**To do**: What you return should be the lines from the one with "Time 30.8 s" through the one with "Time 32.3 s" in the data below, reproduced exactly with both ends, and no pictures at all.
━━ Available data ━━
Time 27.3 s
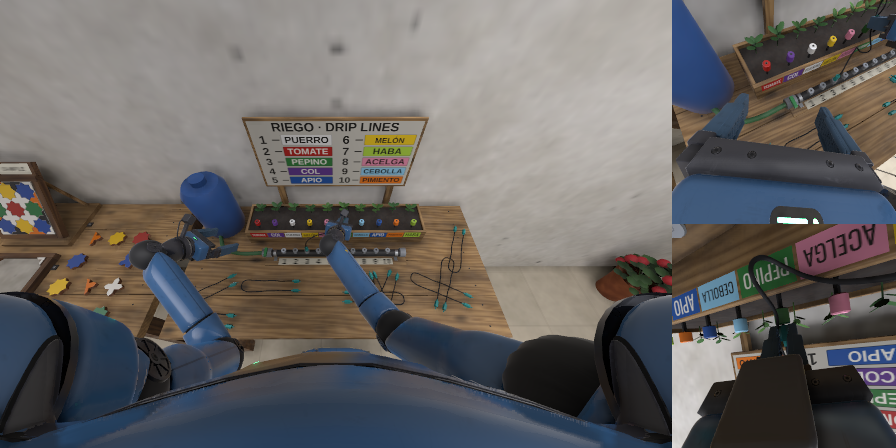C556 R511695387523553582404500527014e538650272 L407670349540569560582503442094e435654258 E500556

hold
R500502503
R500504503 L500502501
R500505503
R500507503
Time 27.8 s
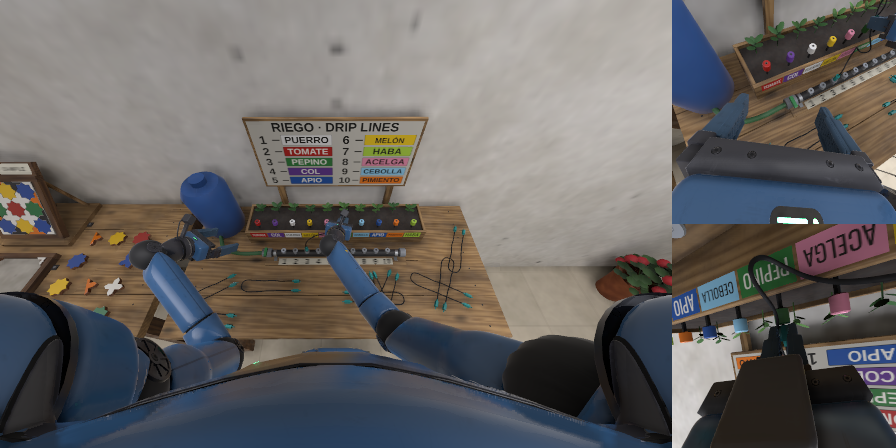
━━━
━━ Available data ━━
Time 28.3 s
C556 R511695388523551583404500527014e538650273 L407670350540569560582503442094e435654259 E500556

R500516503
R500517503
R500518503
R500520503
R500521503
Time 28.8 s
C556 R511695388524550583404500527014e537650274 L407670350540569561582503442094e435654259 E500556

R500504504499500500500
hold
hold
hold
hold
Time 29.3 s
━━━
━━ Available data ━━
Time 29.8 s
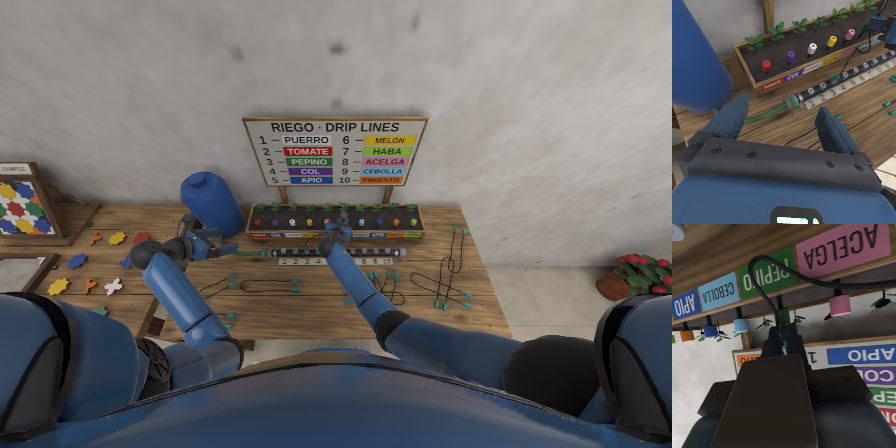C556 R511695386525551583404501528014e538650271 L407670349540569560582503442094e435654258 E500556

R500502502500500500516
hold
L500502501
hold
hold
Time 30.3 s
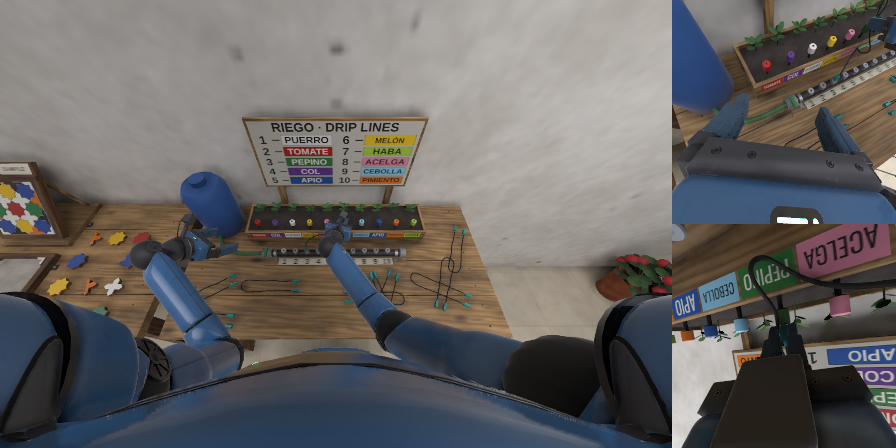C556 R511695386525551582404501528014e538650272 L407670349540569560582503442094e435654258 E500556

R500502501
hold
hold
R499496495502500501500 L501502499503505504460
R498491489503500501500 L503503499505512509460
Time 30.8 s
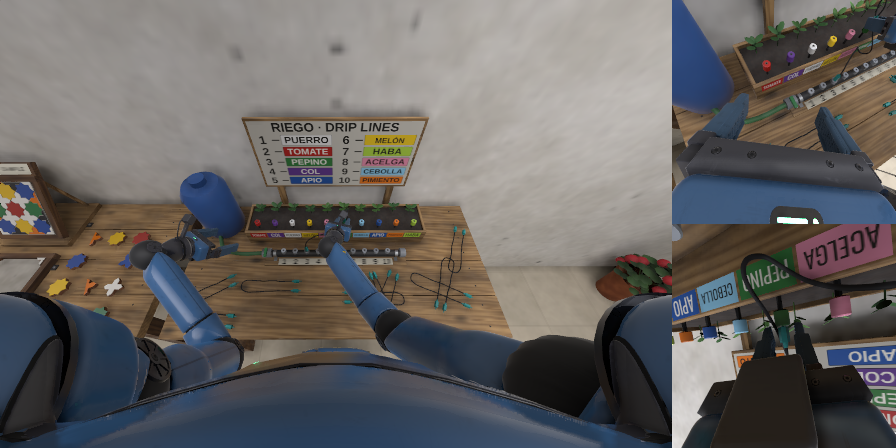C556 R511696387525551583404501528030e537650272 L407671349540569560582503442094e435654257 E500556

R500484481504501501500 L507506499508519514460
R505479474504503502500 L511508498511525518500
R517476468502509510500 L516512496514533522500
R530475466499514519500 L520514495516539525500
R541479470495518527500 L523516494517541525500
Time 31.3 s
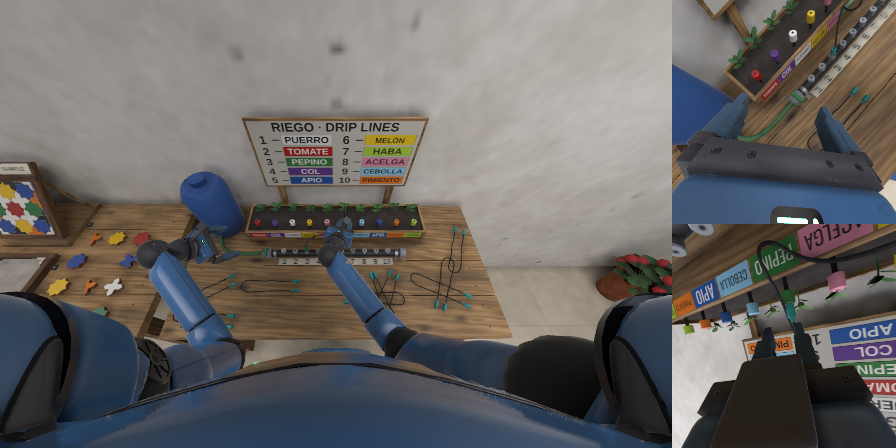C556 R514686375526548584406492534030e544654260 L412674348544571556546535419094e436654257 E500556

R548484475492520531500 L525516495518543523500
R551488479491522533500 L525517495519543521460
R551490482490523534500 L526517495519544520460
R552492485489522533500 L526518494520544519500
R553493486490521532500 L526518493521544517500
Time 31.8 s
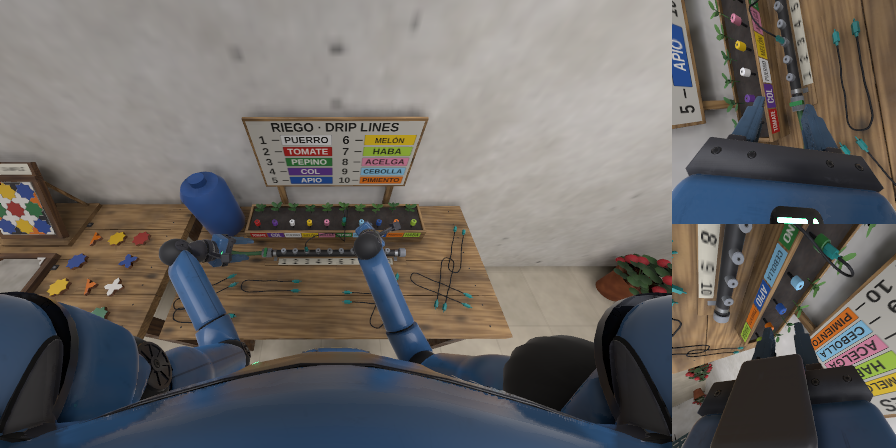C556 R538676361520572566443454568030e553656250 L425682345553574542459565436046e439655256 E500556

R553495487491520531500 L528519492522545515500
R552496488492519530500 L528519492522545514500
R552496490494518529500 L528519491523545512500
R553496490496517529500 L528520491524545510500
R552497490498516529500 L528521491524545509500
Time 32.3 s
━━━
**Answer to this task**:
Time 30.8 s
C556 R511696387525551583404501528030e537650272 L407671349540569560582503442094e435654257 E500556

R500484481504501501500 L507506499508519514460
R505479474504503502500 L511508498511525518500
R517476468502509510500 L516512496514533522500
R530475466499514519500 L520514495516539525500
R541479470495518527500 L523516494517541525500
Time 31.3 s
C556 R514686375526548584406492534030e544654260 L412674348544571556546535419094e436654257 E500556

R548484475492520531500 L525516495518543523500
R551488479491522533500 L525517495519543521460
R551490482490523534500 L526517495519544520460
R552492485489522533500 L526518494520544519500
R553493486490521532500 L526518493521544517500
Time 31.8 s
C556 R538676361520572566443454568030e553656250 L425682345553574542459565436046e439655256 E500556

R553495487491520531500 L528519492522545515500
R552496488492519530500 L528519492522545514500
R552496490494518529500 L528519491523545512500
R553496490496517529500 L528520491524545510500
R552497490498516529500 L528521491524545509500
Time 32.3 s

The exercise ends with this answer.